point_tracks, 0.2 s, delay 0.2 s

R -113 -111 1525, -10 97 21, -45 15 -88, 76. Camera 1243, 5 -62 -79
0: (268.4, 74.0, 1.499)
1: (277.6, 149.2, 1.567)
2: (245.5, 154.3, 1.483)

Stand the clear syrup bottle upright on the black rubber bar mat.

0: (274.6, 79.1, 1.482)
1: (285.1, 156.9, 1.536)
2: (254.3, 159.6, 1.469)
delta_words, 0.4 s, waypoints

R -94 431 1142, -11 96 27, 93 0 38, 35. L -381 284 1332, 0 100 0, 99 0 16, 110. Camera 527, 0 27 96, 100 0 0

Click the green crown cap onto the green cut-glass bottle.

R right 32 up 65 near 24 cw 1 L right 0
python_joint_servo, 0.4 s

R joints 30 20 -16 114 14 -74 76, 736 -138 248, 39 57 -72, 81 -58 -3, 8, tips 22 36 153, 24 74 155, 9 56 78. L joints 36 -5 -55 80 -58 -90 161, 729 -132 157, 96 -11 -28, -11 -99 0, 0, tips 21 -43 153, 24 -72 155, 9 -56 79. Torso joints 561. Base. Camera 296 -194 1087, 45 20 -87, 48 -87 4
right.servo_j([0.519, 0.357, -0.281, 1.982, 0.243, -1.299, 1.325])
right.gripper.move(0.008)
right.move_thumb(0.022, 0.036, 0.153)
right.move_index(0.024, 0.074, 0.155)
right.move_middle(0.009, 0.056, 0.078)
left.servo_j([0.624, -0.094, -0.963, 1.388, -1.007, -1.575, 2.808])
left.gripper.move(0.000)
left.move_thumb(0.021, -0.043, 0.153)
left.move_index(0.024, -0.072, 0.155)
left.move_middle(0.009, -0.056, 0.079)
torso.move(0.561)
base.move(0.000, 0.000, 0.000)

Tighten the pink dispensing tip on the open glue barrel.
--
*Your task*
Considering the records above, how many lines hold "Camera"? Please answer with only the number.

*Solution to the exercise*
3